Take a cue from newsmen and politicos of years gone by

December 05, 2004|By G. Jefferson Price III

ONCE UPON A time in Annapolis, The Sun was a mighty force, and the newspaper's chief representative in the state capital was a mighty force, too, possibly more influential than any other single individual, even the governor at one time or another.

The Sun's man in Annapolis was Charles G. Whiteford. He reigned in the 1950s, 1960s and early 1970s. Charlie's sheer size was enough to get your attention. He was way over 6 feet tall and walked with a head-first lope. And what a head it was - flat with a broken nose set off by a couple of dolorous eyes rolling over the rest that hung like the face of a bloodhound in repose. For all his size and importance, Charlie was not a bully. But he certainly was not to be bullied, either.

It's practically impossible to imagine that in his time, any member of the General Assembly, any governor, any staffer would have banned talking to Mr. Whiteford, much less make such a ban public. This is what Gov. Robert L. Ehrlich Jr. has done to David Nitkin, The Sun's present State House bureau chief, and Sun columnist Michael Olesker.

What are we to think of a governor who chats easily and enthusiastically with a ranting buffoon on AM radio but will not speak to a reporter from this newspaper? Mr. Whiteford might have responded by not talking to them for a while, just to prove who mattered more.
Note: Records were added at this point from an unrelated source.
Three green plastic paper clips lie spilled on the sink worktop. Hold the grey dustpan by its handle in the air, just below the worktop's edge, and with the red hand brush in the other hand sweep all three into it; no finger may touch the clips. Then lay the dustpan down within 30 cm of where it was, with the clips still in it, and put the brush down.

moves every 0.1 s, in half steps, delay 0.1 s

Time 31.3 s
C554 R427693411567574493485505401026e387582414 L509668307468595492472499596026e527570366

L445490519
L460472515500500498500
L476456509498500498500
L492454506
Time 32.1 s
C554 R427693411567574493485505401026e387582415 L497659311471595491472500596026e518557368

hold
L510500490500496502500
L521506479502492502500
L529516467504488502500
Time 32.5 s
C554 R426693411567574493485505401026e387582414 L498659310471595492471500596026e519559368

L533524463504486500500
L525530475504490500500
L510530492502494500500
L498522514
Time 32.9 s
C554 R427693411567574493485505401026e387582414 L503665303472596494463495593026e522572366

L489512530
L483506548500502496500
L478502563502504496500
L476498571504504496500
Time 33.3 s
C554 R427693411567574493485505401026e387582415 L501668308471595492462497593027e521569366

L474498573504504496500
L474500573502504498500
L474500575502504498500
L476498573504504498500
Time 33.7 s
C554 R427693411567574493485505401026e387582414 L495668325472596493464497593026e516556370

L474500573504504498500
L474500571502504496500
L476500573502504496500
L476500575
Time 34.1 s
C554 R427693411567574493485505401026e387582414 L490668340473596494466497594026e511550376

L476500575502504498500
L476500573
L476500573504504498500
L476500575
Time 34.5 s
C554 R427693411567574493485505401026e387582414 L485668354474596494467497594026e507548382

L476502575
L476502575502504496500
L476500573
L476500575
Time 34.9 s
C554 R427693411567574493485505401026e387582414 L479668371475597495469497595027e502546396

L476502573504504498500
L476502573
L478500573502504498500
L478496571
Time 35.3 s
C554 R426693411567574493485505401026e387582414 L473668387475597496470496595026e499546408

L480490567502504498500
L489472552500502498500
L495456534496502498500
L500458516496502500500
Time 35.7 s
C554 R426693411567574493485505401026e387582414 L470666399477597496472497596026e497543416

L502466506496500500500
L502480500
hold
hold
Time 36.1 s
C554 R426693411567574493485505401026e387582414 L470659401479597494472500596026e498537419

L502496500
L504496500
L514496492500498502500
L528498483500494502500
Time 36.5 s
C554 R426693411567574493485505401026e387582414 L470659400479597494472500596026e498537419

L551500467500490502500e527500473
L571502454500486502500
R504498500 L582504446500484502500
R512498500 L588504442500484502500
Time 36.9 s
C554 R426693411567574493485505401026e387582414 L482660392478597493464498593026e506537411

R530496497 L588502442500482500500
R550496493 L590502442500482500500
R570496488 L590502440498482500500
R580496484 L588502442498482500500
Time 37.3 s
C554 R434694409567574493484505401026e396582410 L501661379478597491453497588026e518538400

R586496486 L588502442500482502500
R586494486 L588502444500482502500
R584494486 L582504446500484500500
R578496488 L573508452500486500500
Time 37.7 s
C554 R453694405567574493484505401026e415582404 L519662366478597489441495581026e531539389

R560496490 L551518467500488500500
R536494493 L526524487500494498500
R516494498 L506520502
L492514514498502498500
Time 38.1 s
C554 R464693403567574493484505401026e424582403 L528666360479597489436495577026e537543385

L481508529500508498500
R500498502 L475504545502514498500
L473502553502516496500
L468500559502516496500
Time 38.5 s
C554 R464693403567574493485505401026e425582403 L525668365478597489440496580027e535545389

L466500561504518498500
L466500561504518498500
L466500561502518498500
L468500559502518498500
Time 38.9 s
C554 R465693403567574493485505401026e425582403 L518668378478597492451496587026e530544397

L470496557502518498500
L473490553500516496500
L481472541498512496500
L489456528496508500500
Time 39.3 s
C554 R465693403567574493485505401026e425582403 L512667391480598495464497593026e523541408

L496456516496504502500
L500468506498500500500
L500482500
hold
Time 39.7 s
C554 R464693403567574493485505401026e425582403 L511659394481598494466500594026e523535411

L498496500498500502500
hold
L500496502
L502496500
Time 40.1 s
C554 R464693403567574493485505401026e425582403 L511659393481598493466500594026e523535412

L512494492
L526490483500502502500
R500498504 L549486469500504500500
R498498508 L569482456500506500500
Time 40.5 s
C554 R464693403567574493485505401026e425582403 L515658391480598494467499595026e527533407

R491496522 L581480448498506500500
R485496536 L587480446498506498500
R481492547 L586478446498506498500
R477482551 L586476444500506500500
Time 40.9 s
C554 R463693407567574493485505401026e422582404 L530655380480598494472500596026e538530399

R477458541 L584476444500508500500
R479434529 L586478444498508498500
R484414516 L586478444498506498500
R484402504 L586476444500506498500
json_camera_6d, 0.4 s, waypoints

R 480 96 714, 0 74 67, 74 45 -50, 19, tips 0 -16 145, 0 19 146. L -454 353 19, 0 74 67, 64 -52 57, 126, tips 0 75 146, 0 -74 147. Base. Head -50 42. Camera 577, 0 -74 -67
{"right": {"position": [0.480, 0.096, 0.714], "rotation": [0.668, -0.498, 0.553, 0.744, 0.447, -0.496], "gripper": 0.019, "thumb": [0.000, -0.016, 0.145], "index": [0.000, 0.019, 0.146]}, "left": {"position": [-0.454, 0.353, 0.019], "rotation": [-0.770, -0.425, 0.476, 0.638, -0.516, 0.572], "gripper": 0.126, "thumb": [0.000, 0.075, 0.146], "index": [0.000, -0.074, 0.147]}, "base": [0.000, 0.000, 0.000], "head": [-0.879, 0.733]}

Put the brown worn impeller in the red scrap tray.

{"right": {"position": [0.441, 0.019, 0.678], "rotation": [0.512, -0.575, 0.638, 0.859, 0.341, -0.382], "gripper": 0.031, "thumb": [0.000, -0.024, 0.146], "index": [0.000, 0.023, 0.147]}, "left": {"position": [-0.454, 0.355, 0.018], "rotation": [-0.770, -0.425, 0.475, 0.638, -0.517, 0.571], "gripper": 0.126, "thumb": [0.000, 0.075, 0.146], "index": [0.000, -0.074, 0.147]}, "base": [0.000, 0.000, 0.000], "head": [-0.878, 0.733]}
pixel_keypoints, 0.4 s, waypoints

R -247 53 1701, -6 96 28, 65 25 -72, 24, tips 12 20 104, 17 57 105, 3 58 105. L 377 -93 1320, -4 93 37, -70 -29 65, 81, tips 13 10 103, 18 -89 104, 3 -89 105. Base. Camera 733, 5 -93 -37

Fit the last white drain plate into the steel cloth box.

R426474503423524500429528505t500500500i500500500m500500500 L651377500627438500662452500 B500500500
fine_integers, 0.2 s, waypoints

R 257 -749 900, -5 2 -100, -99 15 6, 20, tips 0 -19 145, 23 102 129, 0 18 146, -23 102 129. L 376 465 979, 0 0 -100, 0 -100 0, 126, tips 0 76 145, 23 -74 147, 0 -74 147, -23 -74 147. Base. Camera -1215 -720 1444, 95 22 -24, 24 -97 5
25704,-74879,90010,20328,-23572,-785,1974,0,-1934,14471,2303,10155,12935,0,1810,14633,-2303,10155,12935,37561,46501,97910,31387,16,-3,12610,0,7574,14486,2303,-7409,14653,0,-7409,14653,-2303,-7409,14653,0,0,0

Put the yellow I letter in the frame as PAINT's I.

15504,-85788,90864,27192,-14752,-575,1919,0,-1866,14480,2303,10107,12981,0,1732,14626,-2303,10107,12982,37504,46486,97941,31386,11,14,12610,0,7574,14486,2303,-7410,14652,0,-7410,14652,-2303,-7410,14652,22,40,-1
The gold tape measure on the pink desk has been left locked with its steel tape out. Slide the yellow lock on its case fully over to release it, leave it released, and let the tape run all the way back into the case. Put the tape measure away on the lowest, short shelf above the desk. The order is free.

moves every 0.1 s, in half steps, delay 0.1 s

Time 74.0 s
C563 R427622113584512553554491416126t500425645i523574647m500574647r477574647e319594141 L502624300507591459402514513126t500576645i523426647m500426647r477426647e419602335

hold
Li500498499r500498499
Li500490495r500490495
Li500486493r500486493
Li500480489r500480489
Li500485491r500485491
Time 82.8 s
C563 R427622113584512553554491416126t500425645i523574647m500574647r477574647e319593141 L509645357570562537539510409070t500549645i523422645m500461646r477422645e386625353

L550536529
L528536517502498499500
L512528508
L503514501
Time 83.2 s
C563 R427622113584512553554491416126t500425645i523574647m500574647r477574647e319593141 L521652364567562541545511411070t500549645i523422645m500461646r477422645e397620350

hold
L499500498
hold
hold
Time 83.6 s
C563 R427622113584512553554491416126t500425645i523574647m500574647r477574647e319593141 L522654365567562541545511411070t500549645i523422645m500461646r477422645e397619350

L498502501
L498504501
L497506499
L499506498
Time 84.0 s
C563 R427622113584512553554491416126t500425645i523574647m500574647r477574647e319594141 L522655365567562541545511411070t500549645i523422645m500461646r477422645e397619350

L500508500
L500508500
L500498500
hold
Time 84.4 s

But times change. As Bradford Jacobs, the former Evening Sun editorial page editor, put it in an interview for Mr. Whiteford's obituary in 1982, "Things were different than they are now. Whoever was political reporter for The Sun was the voice. There was no television. People would say, `It's what The Sun says, and it's what Whiteford says, so it's probably true.'"

Things were different in many other ways, too.

For one, politicians did not regard reporters as the enemy. They did not hold reporters responsible for the pronouncements and opinions of the newspaper's editorial page. And reporters did not view politicians quite as suspiciously as they do today. Of course, there were plenty of crooks in politics, but reporters were as likely to be drinking with them as uncovering their sins. And if they were drinking together, the reporter was just as likely to be laughing at the pomposity of the editorial page as the politician was.

Mr. Whiteford was a compleat Marylander, from his Baltimore birthplace to his passion for crabs and beer. His forte was that he knew how the political system worked at a time when the system was very organized by bosses and their clubs. He knew all of the players. They all talked to him because if they didn't they'd have no influence on events, and they probably wouldn't be let in on what the others were saying.

Mr. Whiteford was such a force among these people that he became known as the 146th member of the 145-member General Assembly. Not only did politicians talk to him, but he decided where and when. So it was not unusual for him to intrude on the precious decorum of the legislature to get what he wanted.

As Peter Jay, a former Sun columnist, recalled in Mr. Whiteford's 1982 obituary, "Few reporters could match Charlie's ability to march up to the rostrum while the House of Delegates or the state Senate was in full sonorous session, settle into a chair and unceremoniously tug the presiding officer down by the coattails to respond to a question."

My first year reporting at the State House was Mr. Whiteford's last as chief there. At the time, reporters assigned to the General Assembly session lived at the Maryland Inn, where Mr. Whiteford had established a sort of club of newshounds, politicos and factotums who drank and palavered late into the night with an unspoken understanding that everything was off the record. A Sun reporter was expected to turn in expense accounts for these late-night excesses almost as if it were to prove he was doing his job.

Everyone at those late boozy nights would have guffawed at Governor Ehrlich's selective gag order. They also probably would have laughed at The Sun's litigious reaction. In the name of Charles G. Whiteford, here's my suggestion: Get a drink together, my b'hoys - all of you - and work this out so we don't have to waste any more time on it.

G. Jefferson Price III is a former editor and foreign correspondent for The Sun. His column appears Sundays.